À mesure que la Commission Charbonneau remonte la hiérarchie à la Ville de Montréal, les révélations-chocs se font rares. Un autre témoin a nié mercredi avoir été au courant et participé à la collusion et la corruption.

Yves Themens, présentement chef de section au contrôle des matériaux, a déclaré sous serment n’avoir jamais trafiqué d’estimations de projet en compagnie de son subalterne Gilles Suprenant. Ce dernier a reconnu avoir touché plus d’un demi-million de dollars en pots-de-vin pour avoir gonflé les prix estimés des projets de voirie à la Ville de Montréal. Il avait indiqué qu’à une reprise, il avait reçu l’aide de M. Themens.

M. Themens a même déclaré qu’il n’a jamais rien su et vu du travail frauduleux de M. Surprenant et n’avait pas remarqué que les prix étaient gonflés. Pourtant, dans le cadre de ses fonctions, il endossait les sommaires décisionnels, lesquels contenant les estimations des coûts des projets préparés par les ingénieurs comme M. Surprenant.

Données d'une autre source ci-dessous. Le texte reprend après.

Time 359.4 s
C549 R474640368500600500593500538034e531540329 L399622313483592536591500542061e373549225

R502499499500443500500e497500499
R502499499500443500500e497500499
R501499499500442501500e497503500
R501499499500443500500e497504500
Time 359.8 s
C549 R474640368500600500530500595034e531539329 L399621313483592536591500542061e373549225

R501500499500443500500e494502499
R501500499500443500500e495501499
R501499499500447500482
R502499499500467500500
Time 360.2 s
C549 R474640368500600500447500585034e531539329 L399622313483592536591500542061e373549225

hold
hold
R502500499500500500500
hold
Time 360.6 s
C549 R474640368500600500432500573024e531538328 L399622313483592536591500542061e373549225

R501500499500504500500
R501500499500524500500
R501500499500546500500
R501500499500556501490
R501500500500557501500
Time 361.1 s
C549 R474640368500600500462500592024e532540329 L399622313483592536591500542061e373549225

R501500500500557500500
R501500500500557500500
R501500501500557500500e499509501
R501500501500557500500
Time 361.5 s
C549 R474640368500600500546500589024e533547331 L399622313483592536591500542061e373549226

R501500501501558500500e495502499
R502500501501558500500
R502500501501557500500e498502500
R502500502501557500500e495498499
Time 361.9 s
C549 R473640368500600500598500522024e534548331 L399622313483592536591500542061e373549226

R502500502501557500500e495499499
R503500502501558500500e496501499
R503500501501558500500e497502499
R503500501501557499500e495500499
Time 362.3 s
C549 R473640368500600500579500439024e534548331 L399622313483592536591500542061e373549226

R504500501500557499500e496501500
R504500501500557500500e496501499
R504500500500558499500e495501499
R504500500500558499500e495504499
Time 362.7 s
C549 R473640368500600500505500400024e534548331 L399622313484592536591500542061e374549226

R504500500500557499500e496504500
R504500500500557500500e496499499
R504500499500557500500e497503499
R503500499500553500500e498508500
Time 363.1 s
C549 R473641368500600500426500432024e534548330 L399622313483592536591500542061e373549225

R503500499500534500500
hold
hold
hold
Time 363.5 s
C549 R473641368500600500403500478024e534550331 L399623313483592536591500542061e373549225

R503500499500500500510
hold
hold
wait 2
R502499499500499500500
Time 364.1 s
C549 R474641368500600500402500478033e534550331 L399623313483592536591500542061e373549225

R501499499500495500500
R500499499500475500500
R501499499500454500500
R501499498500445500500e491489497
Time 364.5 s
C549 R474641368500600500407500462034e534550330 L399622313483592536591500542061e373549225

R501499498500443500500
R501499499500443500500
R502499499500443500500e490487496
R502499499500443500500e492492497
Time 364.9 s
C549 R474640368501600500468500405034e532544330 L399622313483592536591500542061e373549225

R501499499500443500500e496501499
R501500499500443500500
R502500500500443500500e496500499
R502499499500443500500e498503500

«Avec toutes les étapes de validation, je ne pense pas qu’on pouvait passer des niaiseries», a-t-il dit avant de préciser que les entrepreneurs n’auraient rien gagné en l’arrosant puisque ses pouvoirs étaient limités. «Je n’avais aucune possibilité de […] favoriser quelqu’un ou faire obtenir un contrat d’aucune façon, de modifier des prix de soumissions […] Mon travail était administratif», a-t-il souligné.

«Est-ce que je dois comprendre que plus vous étiez haut dans la hiérarchie, plus vous n’étiez qu’un ‘rubberstamp’?», a demandé la présidente en référence au fait qu’il aurait signé des documents à l’aveuglette.

M. Themens a expliqué qu’il pouvait poser des questions à l’occasion, mais que ses fonctions ne comprenaient pas la révision des estimations.

Il a reconnu avoir joué au golf avec des entrepreneurs, une dizaine de fois par année. «C’était pour développer un contact à l’extérieur du cadre du travail. Pour connaître les gens et développer une relation», s’est-il justifié.

Il a également reçu de petits cadeaux comme des bouteilles de vin, des billets de hockey, et à quelques reprises, il a lui-même contacté des entrepreneurs pour obtenir des billets.

Même s’il insiste sur le fait que ces cadeaux n’ont pas influencé ses décisions, il a admis qu’aujourd’hui, il considère qu’il n’aurait pas dû accepter. Il s’est même dit «content» de l’arrivée d’un code de conduite, en 2009.

«Vous n’étiez pas capable de vous conduire bien avant?», a demandé la juge perplexe. Ce à quoi le témoin a répondu qu’il ne s’était jamais mal conduit, mais que peut-être certains avaient commis des abus.